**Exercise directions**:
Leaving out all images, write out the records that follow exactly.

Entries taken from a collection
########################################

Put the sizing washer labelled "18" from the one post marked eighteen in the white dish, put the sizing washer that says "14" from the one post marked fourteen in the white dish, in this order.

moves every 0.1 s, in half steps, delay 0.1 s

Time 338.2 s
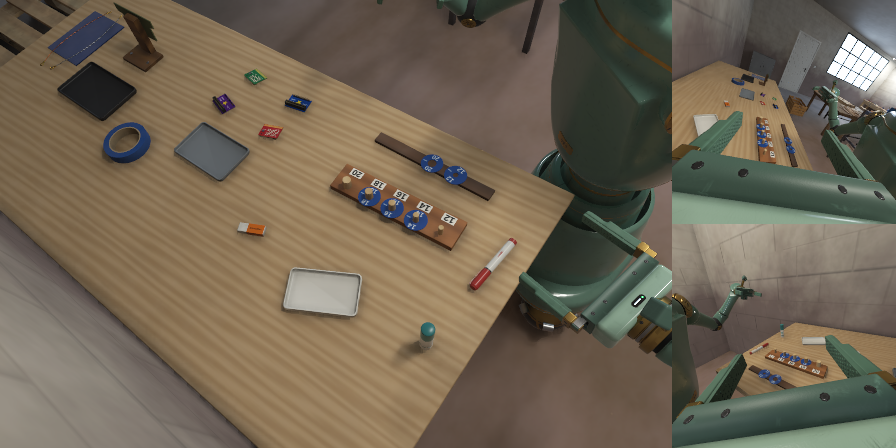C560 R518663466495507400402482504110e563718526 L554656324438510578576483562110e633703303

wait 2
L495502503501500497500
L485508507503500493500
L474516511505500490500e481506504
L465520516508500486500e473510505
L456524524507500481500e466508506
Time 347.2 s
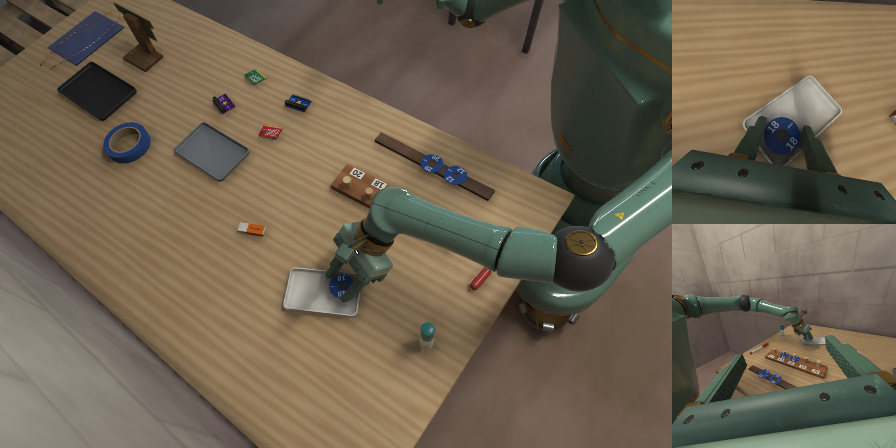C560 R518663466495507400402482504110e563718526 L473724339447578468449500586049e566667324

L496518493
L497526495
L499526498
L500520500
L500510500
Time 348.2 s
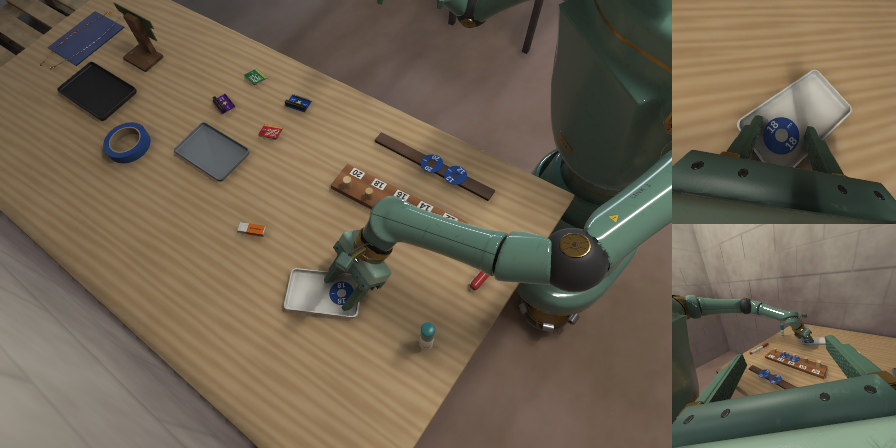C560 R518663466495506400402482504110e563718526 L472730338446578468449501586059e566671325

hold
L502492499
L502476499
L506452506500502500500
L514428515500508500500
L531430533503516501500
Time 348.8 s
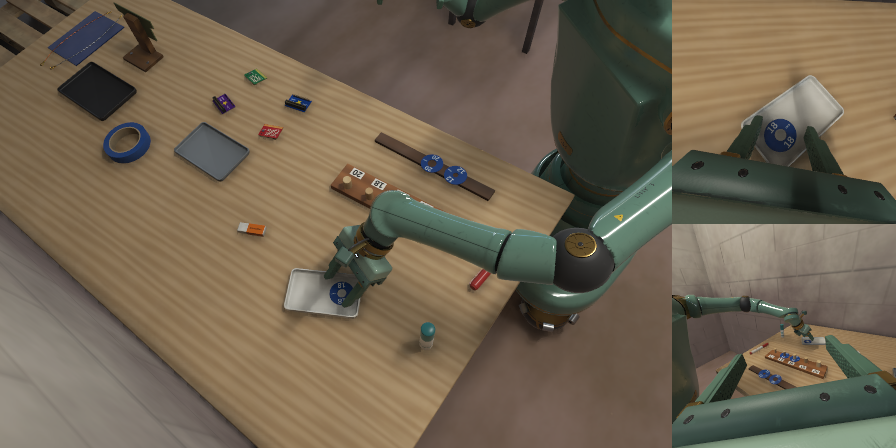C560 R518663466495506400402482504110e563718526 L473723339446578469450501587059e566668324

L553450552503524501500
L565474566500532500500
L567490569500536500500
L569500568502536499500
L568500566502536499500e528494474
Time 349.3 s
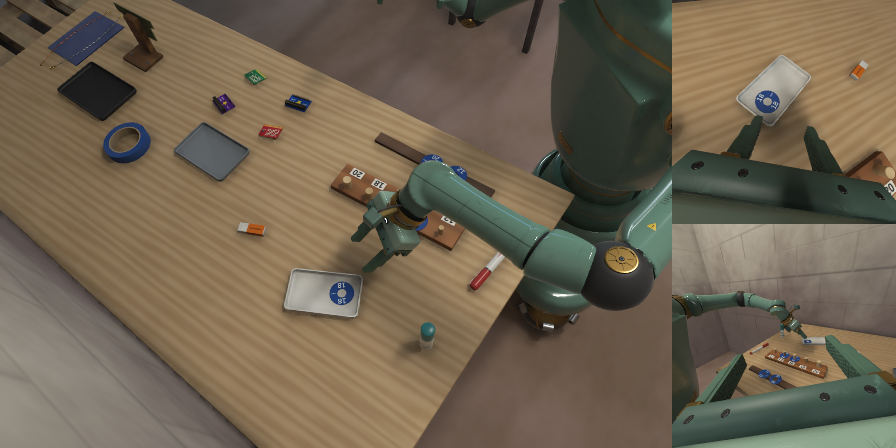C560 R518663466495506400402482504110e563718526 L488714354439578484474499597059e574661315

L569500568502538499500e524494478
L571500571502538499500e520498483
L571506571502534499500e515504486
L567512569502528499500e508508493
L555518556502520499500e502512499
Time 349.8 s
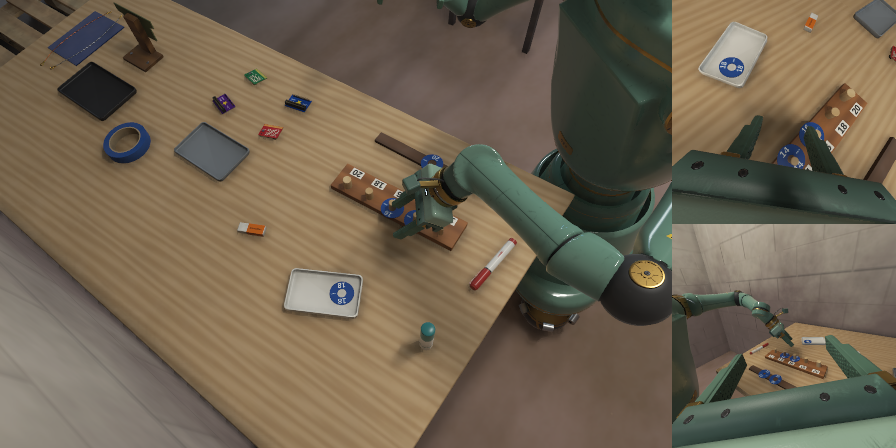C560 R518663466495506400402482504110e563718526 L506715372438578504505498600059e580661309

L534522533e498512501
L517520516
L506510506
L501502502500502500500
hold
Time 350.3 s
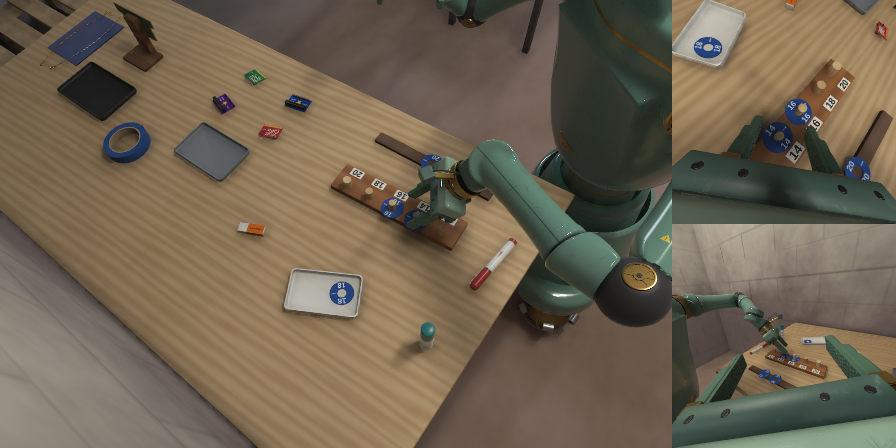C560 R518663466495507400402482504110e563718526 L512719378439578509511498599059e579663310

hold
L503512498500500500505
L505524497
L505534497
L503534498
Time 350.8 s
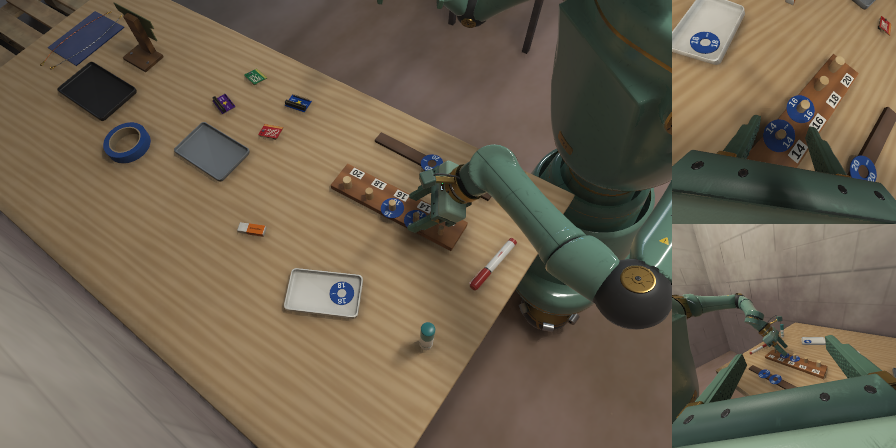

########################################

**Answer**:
Put the sizing washer labelled "18" from the one post marked eighteen in the white dish, put the sizing washer that says "14" from the one post marked fourteen in the white dish, in this order.

moves every 0.1 s, in half steps, delay 0.1 s

Time 338.2 s
C560 R518663466495507400402482504110e563718526 L554656324438510578576483562110e633703303

wait 2
L495502503501500497500
L485508507503500493500
L474516511505500490500e481506504
L465520516508500486500e473510505
L456524524507500481500e466508506
Time 347.2 s
C560 R518663466495507400402482504110e563718526 L473724339447578468449500586049e566667324

L496518493
L497526495
L499526498
L500520500
L500510500
Time 348.2 s
C560 R518663466495506400402482504110e563718526 L472730338446578468449501586059e566671325

hold
L502492499
L502476499
L506452506500502500500
L514428515500508500500
L531430533503516501500
Time 348.8 s
C560 R518663466495506400402482504110e563718526 L473723339446578469450501587059e566668324

L553450552503524501500
L565474566500532500500
L567490569500536500500
L569500568502536499500
L568500566502536499500e528494474
Time 349.3 s
C560 R518663466495506400402482504110e563718526 L488714354439578484474499597059e574661315

L569500568502538499500e524494478
L571500571502538499500e520498483
L571506571502534499500e515504486
L567512569502528499500e508508493
L555518556502520499500e502512499
Time 349.8 s
C560 R518663466495506400402482504110e563718526 L506715372438578504505498600059e580661309

L534522533e498512501
L517520516
L506510506
L501502502500502500500
hold
Time 350.3 s
C560 R518663466495507400402482504110e563718526 L512719378439578509511498599059e579663310

hold
L503512498500500500505
L505524497
L505534497
L503534498
Time 350.8 s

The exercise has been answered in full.